Rendall loves the strong graphic of the woodcut, the image of which he has fully developed in his mind before he begins a piece. Most of the woodcuts are carved on birch or maple plywood, although he has used mahogany from time to time. The woodcuts are printed on high quality Japanese paper.
“I just start carving. For me, if it's too perfect a drawing, you end up with a piece without character that looks like an illustration. I try to be more free, more interpretive,” Rendall said. “Most of my pieces take a year to carve.”
With each piece, regardless of the medium chosen, Rendall has the representation of the “true creature” in mind. All images have personal stories and are done from direct observation or experience, with a meaning behind them.

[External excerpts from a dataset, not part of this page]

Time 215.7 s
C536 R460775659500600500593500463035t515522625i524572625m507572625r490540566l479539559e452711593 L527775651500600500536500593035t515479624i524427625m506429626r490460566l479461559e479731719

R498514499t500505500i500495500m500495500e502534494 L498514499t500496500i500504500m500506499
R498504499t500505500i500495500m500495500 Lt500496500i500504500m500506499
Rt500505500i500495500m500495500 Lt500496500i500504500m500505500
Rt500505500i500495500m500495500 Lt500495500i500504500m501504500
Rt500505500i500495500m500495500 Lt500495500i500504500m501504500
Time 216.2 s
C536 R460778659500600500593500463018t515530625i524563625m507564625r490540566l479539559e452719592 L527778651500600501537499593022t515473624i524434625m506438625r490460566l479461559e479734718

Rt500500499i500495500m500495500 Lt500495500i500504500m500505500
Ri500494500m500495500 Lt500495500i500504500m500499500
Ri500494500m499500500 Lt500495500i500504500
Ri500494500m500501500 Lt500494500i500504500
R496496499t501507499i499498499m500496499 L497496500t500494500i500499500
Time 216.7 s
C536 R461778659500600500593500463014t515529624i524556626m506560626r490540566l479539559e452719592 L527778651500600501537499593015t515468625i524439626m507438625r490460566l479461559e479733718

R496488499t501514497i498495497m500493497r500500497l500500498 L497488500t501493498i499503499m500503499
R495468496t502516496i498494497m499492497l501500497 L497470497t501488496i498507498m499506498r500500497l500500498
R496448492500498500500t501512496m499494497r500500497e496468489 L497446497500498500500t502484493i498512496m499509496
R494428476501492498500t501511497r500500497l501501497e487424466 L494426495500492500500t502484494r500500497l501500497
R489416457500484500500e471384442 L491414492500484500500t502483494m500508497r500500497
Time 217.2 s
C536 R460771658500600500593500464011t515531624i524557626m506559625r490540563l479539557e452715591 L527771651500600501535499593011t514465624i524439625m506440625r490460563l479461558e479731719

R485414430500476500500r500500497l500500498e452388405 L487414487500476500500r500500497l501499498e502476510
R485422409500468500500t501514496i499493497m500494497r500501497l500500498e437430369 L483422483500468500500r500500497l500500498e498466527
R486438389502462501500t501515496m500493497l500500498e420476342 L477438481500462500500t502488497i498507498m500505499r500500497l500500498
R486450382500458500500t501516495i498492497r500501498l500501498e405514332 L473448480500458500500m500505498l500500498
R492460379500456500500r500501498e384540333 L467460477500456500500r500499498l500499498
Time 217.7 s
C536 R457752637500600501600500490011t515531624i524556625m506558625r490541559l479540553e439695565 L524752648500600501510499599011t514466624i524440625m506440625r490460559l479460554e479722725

“I try not to personify them,” Rendall said. “I want to give each one the respect, and the space, to represent them in a truthful manner. To be truthful about their existence.”
Rendall also uses his pieces to make a statement about the creature and how humans can learn something from them, with an ecological, political or social edge.
One day he discovered a deceased horseshoe crab. He knew that their numbers were decreasing because people were collecting them for the blood plasma, which is copper based.
“It's a primordial type of blood,” Rendall said. “The crabs were being drained of their blood. I wanted to record it. When I was a kid I used to see so many of them, now they are harder to find. Recently I learned that they are no longer drained and are released back into the wild.”
He made his own ink for the pen and ink 24 by 18-inch drawing out of beef bouillon and gum arabic. The result: a piece that looks as though it could have been made centuries ago, almost as long ago as the horseshoe crab has existed.
When working with woodcuts, he is thinking in terms of lines that create motion and drama.
The recently sold “The Tempest,” a 24 by 18-inch woodcut, was created from a dream. The bufflehead are riding the waves of a tempestuous sea, yet appear non-plussed. Rendall's use of light and dark creates confusion, for the viewer.
“Waves are crashing down, but the buffleheads aren't bothered by the turbulence. I think there's a lesson to be learned from the buffleheads,” Rendall said. “They seem to have a sense of what's about to happen, keeping themselves above the crest of the wave. They appear to have total confidence, responding to what's happening at the moment.”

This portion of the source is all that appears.